For a minute I almost wanted to stay instead of face my father and the impending doom.

I came face to face with my father in the lobby of the station.  He didn't say anything.  He just stood there motinless with a somber, sober look on his face. He remained in that statuesque position and the only thing that moved on his body was his eyes as he gave me a brief head to toe glance to ensure I was in tact.   Once he was satisfied that I wasn't hurt or injured he simply turned and headed out of the station toward the car.  I instinctively knew I was to follow.  I didn't say a word.  I just follwed with my head down and my heart pounding.

I sat down in the back seat of the car and we started for home.  I humbly and patiently waited to be lambasted at any moment.  I was sure to get a  thorough verbal dressing down that would ultimately preceed my sho nuff physical thrashing I would get once we were home.

Finally, the silence was broken, I brace for the forthcoming onslaught; no doubt it would be a serious promise of the inevitable beating I would be subjected to once we were back at the house.
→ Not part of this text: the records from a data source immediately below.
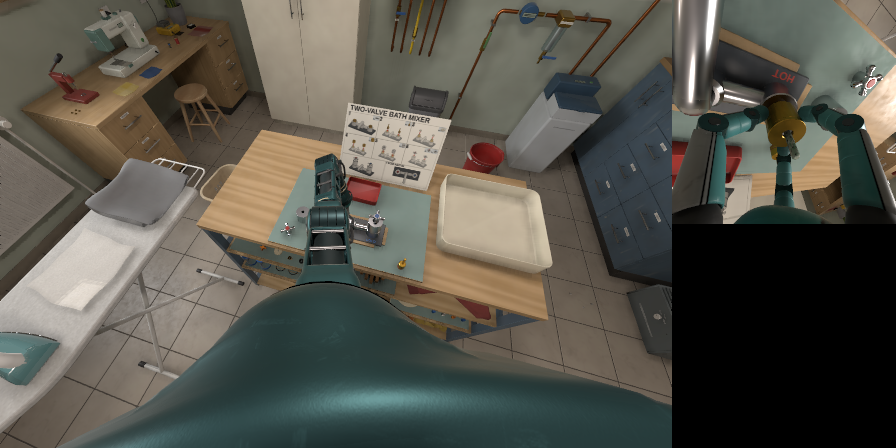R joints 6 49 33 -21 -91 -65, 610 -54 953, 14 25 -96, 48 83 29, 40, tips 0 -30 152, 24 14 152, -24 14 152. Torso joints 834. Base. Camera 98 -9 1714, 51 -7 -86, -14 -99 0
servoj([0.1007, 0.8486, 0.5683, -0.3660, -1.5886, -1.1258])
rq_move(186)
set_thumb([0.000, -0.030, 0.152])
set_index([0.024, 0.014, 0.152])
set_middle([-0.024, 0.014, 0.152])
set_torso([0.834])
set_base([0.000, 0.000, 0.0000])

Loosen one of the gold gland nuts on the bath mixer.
As I listened attentively, scared and horrified as to what we be said, I heard my father exclaim, "don't worry I've made mistakes too."

That was it?  I couldn't believe it. No "are you stupid", or "wait till I get you home?"  talk about relief, talk about waiting to exhale, I could breathe again.  I had dodged a major bullet. More like a scud missile.  In the past I had experienced and witnessed first hand the damage dad could do when he was angry.  Somehow this time it seemed as though I would be spared.

As I reflect on what happened and my father's reaction I now realized that my dad was a well-traveled man of the world, he had spent over two decades in the military.  He had seen a lot and experienced even more and with all his worldly wisdom he realized that that day I went to jail was a teachable moment. Thank God for me he decided to teach by example (offering himself as an imperfect vessel) and not teach by the belt.

To say that I appreciated his act of mercy would be the understatement of the decade, especially knowing full well the pain he was capable of, and oft times more than willing, to inflict.

I realize now that in that moment of mercy my dad was more like our Father than any other time I can remember because, "I did not despise the riches of his goodness, forbearance and longsuffering, knowing that the goodness of God (Father) led me to repentance"  (Romans 2:4)


Hiram Johnson; 20 year veteran of a major metropolitan police agency.